25.10 Pipeline Patterns in Practice
The pipeline you built here is a batch pipeline: it reads all the source data at once, transforms it in memory, and writes it all to the database in one run. This pattern works well when:
The source data fits comfortably in memory
The pipeline runs on a schedule (nightly, weekly) rather than continuously
Latency of minutes to hours is acceptable
As data volumes grow or latency requirements shrink, teams typically evolve toward one of these approaches:
Incremental loading processes only rows that have changed since the last run. Instead of upserting all 4,991 rows every night, an incremental pipeline might query the API for records modified in the last 24 hours and upsert only those. This requires a reliable “last modified” timestamp in the source data.
Streaming processes records as they arrive, rather than in nightly batches. Tools like Apache Kafka and Apache Flink are designed for this. The SQL and PostgreSQL skills you have built in this course translate directly: you still write data to the same tables, and you still query with the same SQL.
Orchestration tools such as Apache Airflow, Prefect, and Dagster wrap pipelines like the one you built here, adding dependency management, scheduling, retries, alerting, and a dashboard for monitoring pipeline health. A Polars + SQLAlchemy pipeline is the right building block; an orchestrator is what runs it reliably in production.
25.11 Summary
The four-stage pattern (extract, transform, load, verify) is the foundation of data engineering. The specific tools change from organization to organization, but the structure remains consistent:
Stage
Tool used
Key principle
Extract
Polars read_csv, read_parquet, requests
Read only, no transformation
Transform
Polars expressions and DataFrame methods
Pure functions: same input, same output
Load
SQLAlchemy + INSERT ... ON CONFLICT
Upsert for idempotency
Verify
pl.read_database() + SQL queries
Trust but verify
25.12 Exercises
Add a validate stage that runs after extract and before transform. It should assert that the countries DataFrame has at least 200 rows and that the indicators DataFrame has at least 4000 rows. If either assertion fails, raise a ValueError with a descriptive message.
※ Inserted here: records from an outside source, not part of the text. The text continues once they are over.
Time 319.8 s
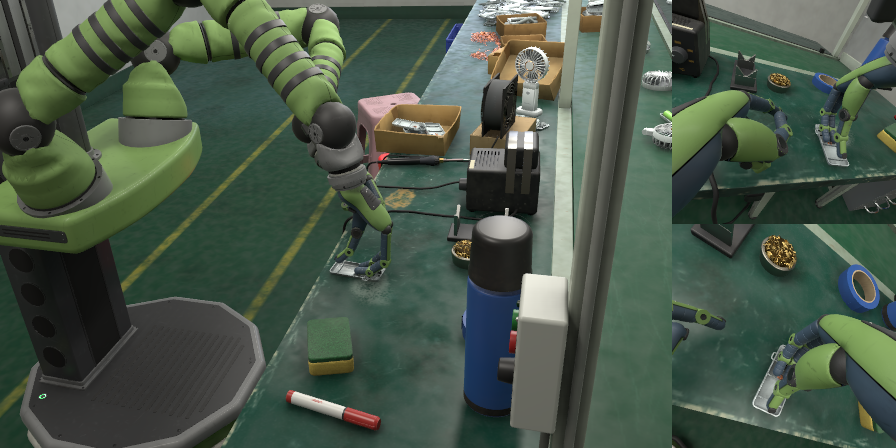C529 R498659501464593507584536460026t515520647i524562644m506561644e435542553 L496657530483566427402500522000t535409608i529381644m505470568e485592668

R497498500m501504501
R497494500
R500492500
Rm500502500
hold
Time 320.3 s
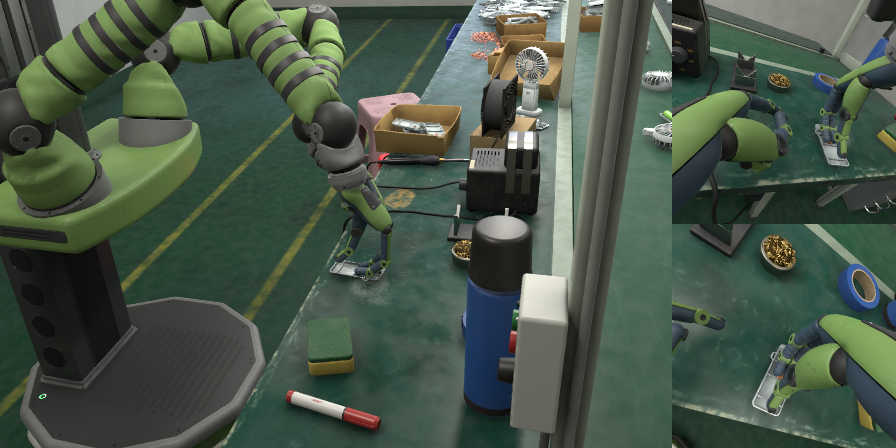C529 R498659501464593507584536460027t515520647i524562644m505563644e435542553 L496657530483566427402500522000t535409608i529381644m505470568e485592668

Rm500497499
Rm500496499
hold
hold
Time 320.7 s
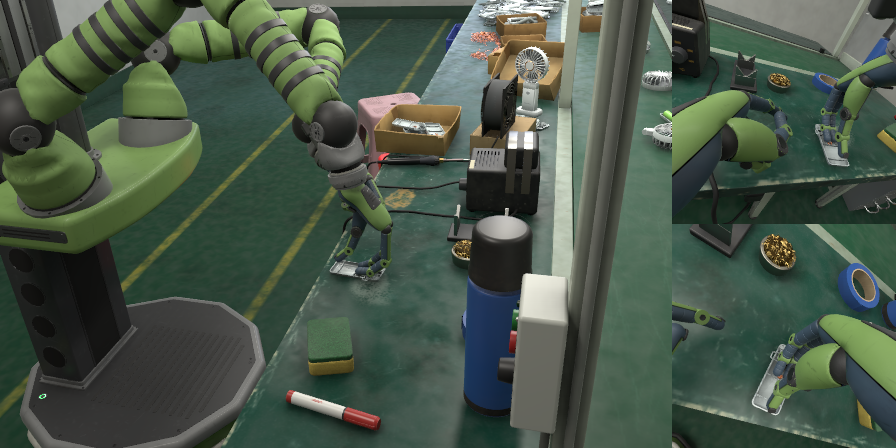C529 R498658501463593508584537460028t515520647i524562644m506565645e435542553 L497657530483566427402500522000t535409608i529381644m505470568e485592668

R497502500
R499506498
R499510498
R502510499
The run_pipeline function currently creates a new engine on every call. Refactor it so the engine is created once and passed in as a parameter, making it easier to reuse an existing connection pool.
Extend run_pipeline to accept an optional year_filter parameter. When provided, the transform stage should keep only indicator rows for that year. Use this to build a pipeline that loads a single year’s snapshot into a separate indicators_snapshot table.
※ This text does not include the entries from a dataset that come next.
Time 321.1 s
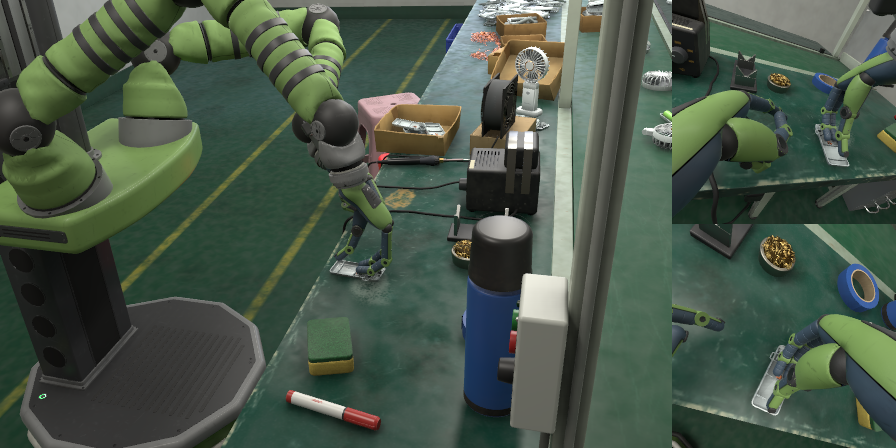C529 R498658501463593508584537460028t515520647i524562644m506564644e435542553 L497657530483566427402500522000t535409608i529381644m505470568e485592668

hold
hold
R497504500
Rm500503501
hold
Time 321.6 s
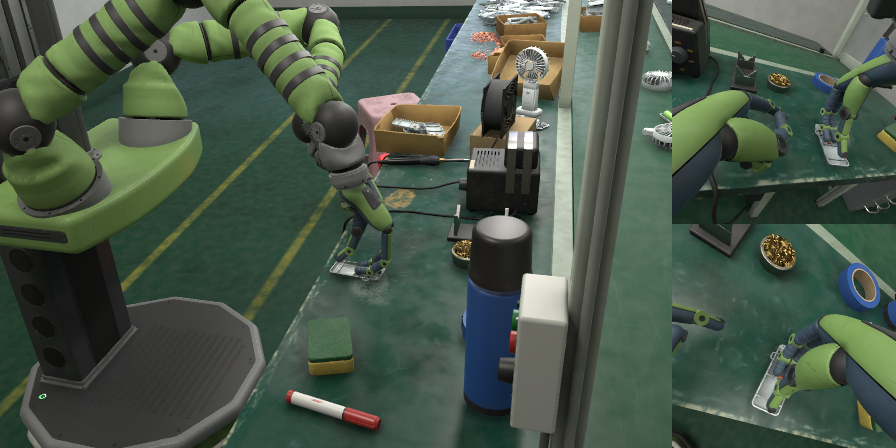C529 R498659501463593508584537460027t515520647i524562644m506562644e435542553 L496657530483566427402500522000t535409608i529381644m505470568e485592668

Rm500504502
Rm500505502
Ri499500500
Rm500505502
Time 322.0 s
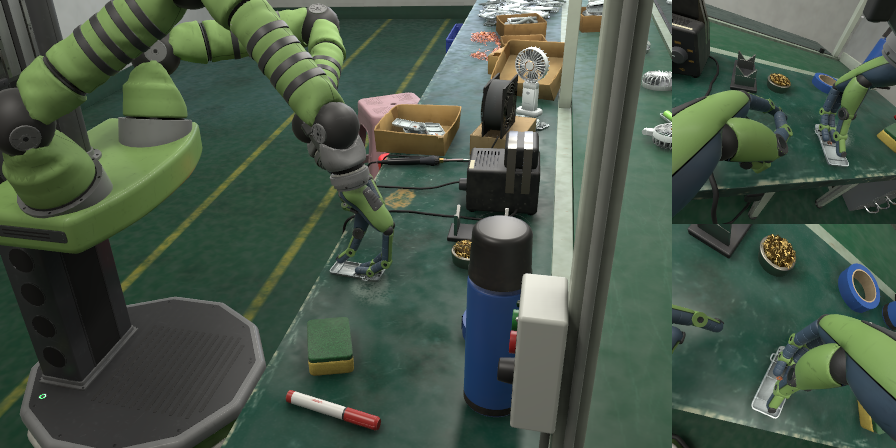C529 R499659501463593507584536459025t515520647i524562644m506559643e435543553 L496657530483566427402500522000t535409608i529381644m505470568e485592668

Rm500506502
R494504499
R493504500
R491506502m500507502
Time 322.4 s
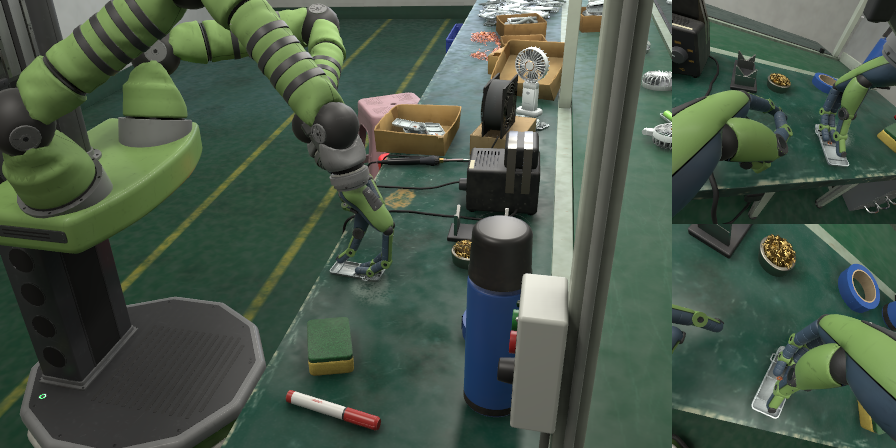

Add a load_timestamp column to the upsert for both tables. Its value should be NOW() (or the current Python datetime), so you can see when each row was last written. This is useful for auditing and incremental refresh strategies.
Wrap the pipeline in a command-line interface using Python’s argparse module so it can be invoked as python pipeline.py --countries data/countries.csv --indicators data/indicators.parquet --db postgresql+psycopg2://.... Log the parsed arguments at the start of the run.